What is linked list implementation?

Think of a linked list not as a list, but as a train. Each car (node) holds your data and has a single coupling (a next pointer) that points to the next car. There's no central depot; the entire train is found by starting at the first car and following the couplings one by one. This is the core intuition for a singly linked list: a chain of independent nodes connected only by these forward pointers.

This pointer-based chain is fundamentally different from an array's contiguous block of memory. An array is like a long row of houses—you know exactly where house #5 is by simple arithmetic. In a linked list train, you have to walk from the engine (the head) through each car to find the fifth one. That walk is traversal, and it's the price you pay for the list's flexible, dynamic size.

Interactive Lab: Array vs. Linked List Access

Watch how the computer finds Index 3 in both structures. Notice how the Linked List must visit every previous node to get there.

Array (Contiguous Memory) Ready
0
1
2
3
Linked List (Scattered Memory) Ready
0
1
2
3
Click "Find Index 3" to compare access methods.

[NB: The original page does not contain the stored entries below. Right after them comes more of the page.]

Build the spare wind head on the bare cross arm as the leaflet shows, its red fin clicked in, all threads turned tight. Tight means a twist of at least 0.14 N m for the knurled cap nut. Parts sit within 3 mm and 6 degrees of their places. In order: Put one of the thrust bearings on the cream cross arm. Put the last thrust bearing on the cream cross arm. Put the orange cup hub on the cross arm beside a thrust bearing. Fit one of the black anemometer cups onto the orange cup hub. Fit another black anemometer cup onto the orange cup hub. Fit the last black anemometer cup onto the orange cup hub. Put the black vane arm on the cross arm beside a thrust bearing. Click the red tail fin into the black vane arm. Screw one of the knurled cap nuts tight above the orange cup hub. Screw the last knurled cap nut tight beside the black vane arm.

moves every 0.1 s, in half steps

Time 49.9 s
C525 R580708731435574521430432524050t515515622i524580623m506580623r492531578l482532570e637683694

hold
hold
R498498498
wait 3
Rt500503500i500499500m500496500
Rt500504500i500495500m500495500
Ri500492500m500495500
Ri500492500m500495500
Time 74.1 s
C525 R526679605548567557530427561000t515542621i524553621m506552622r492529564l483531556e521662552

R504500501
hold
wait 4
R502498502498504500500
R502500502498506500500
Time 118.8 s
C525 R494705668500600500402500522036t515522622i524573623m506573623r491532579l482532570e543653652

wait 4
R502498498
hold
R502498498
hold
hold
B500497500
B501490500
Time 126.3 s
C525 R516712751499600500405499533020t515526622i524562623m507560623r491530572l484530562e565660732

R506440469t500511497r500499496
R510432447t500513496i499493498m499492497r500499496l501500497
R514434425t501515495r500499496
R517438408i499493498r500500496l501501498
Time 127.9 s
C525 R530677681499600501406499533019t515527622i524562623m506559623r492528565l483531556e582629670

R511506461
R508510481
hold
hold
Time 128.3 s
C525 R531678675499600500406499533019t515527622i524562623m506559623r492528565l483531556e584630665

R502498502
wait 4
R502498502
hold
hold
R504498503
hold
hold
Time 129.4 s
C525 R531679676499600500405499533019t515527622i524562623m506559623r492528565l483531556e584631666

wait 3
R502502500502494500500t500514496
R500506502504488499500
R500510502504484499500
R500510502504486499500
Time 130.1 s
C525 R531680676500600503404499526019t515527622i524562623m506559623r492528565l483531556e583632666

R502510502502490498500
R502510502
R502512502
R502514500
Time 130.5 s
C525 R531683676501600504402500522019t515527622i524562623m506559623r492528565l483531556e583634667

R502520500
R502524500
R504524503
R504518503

A common beginner assumption is that linked lists are universally "faster" than arrays because inserting or deleting feels like a simple pointer change. This is often wrong for real-world performance. The overhead of those extra pointers (memory) and the cost of chasing scattered memory addresses (time) usually makes arrays faster for most access patterns.

Arrays benefit from cache locality: when you read element 0, the CPU likely preloads elements 1, 2, 3... into its fast cache because they're right next door. A linked list's nodes can be scattered all over memory, causing constant cache misses and slowing down even simple traversal. So, while linked lists excel at frequent, arbitrary insertions/deletions, they are typically slower for sequential access than a well-used array.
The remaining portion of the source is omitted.